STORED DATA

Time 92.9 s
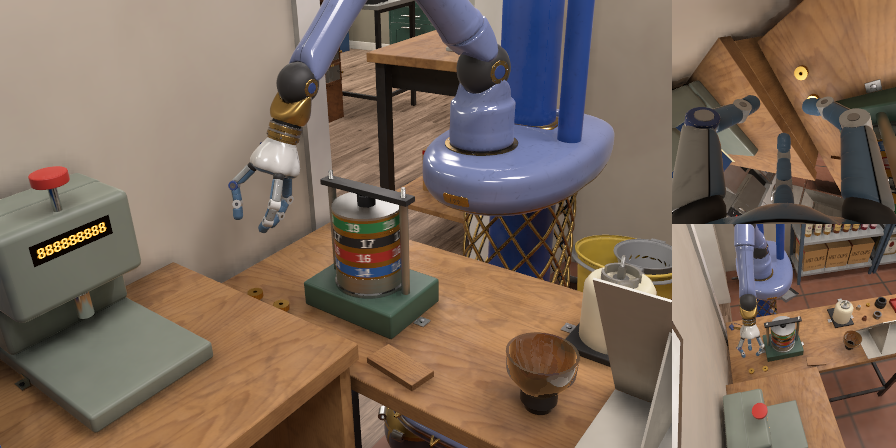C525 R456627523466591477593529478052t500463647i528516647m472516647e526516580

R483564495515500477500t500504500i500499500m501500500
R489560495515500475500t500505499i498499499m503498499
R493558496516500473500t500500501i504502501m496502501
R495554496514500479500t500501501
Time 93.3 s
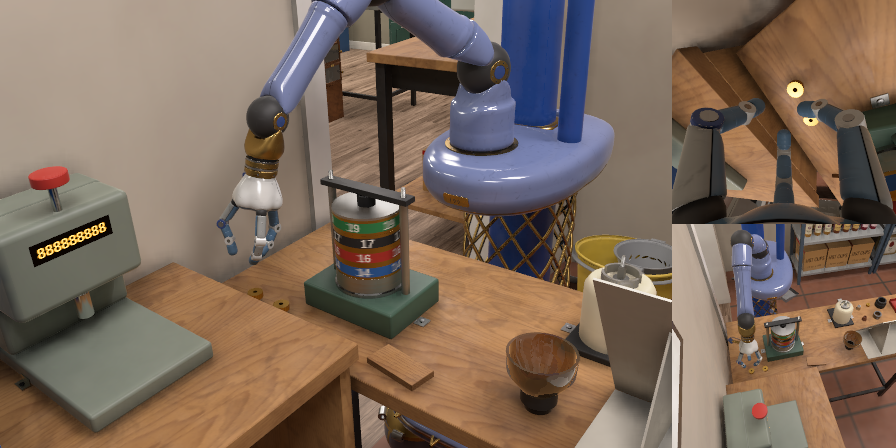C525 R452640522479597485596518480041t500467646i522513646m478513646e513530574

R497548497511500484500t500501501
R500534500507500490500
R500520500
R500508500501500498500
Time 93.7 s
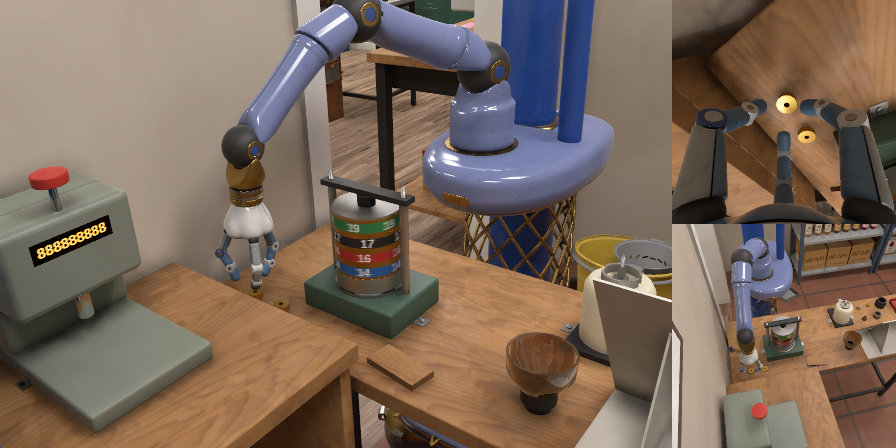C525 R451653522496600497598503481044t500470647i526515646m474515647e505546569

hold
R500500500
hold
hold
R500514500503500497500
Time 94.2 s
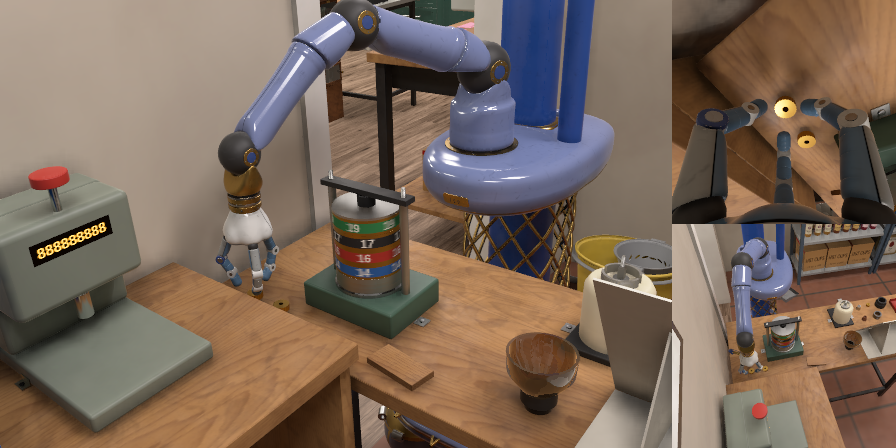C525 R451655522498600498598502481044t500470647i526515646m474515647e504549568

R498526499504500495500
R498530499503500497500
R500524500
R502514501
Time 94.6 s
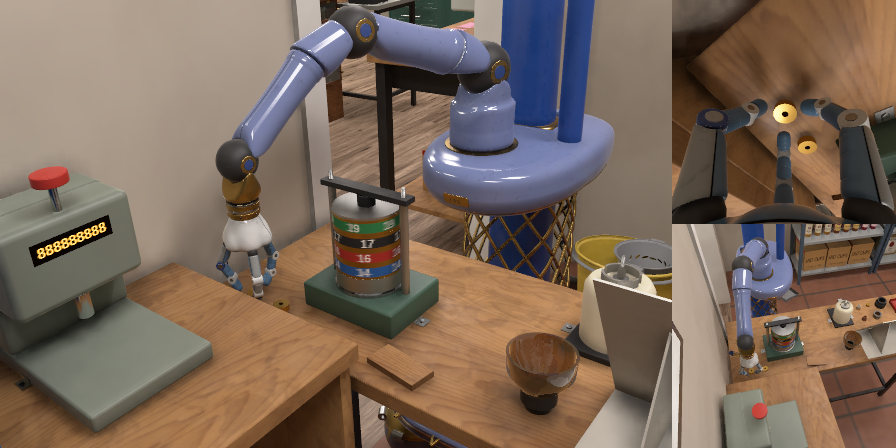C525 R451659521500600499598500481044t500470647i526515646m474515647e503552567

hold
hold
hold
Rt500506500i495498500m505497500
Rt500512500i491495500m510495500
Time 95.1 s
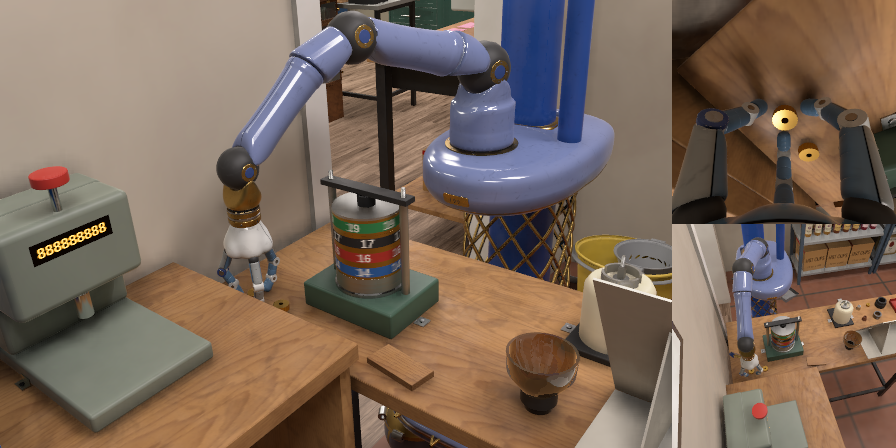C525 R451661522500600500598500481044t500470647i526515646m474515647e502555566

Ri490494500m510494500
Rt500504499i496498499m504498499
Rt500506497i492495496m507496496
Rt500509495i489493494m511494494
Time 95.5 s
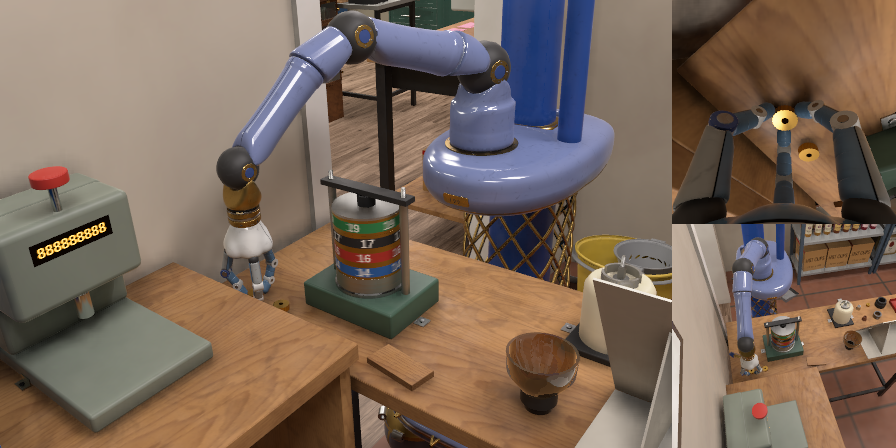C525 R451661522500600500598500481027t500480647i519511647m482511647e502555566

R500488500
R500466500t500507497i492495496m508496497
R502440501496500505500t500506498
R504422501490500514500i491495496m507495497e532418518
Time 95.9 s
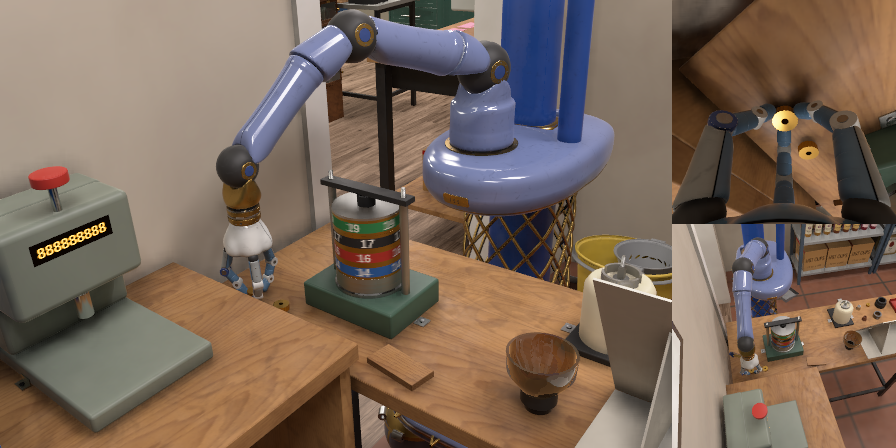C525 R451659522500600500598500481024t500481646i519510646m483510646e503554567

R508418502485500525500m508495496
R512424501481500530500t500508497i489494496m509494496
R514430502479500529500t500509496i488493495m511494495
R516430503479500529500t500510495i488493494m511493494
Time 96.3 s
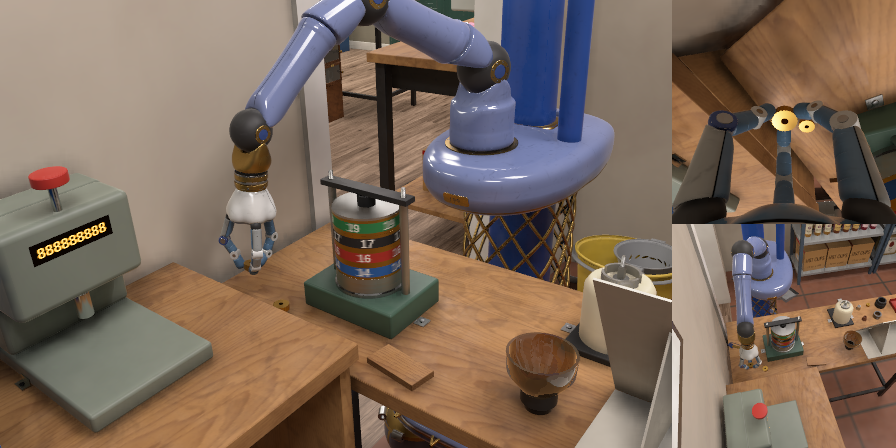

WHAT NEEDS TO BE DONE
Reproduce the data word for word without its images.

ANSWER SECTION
Time 92.9 s
C525 R456627523466591477593529478052t500463647i528516647m472516647e526516580

R483564495515500477500t500504500i500499500m501500500
R489560495515500475500t500505499i498499499m503498499
R493558496516500473500t500500501i504502501m496502501
R495554496514500479500t500501501
Time 93.3 s
C525 R452640522479597485596518480041t500467646i522513646m478513646e513530574

R497548497511500484500t500501501
R500534500507500490500
R500520500
R500508500501500498500
Time 93.7 s
C525 R451653522496600497598503481044t500470647i526515646m474515647e505546569

hold
R500500500
hold
hold
R500514500503500497500
Time 94.2 s
C525 R451655522498600498598502481044t500470647i526515646m474515647e504549568

R498526499504500495500
R498530499503500497500
R500524500
R502514501
Time 94.6 s
C525 R451659521500600499598500481044t500470647i526515646m474515647e503552567

hold
hold
hold
Rt500506500i495498500m505497500
Rt500512500i491495500m510495500
Time 95.1 s
C525 R451661522500600500598500481044t500470647i526515646m474515647e502555566

Ri490494500m510494500
Rt500504499i496498499m504498499
Rt500506497i492495496m507496496
Rt500509495i489493494m511494494
Time 95.5 s
C525 R451661522500600500598500481027t500480647i519511647m482511647e502555566

R500488500
R500466500t500507497i492495496m508496497
R502440501496500505500t500506498
R504422501490500514500i491495496m507495497e532418518
Time 95.9 s
C525 R451659522500600500598500481024t500481646i519510646m483510646e503554567

R508418502485500525500m508495496
R512424501481500530500t500508497i489494496m509494496
R514430502479500529500t500509496i488493495m511494495
R516430503479500529500t500510495i488493494m511493494
Time 96.3 s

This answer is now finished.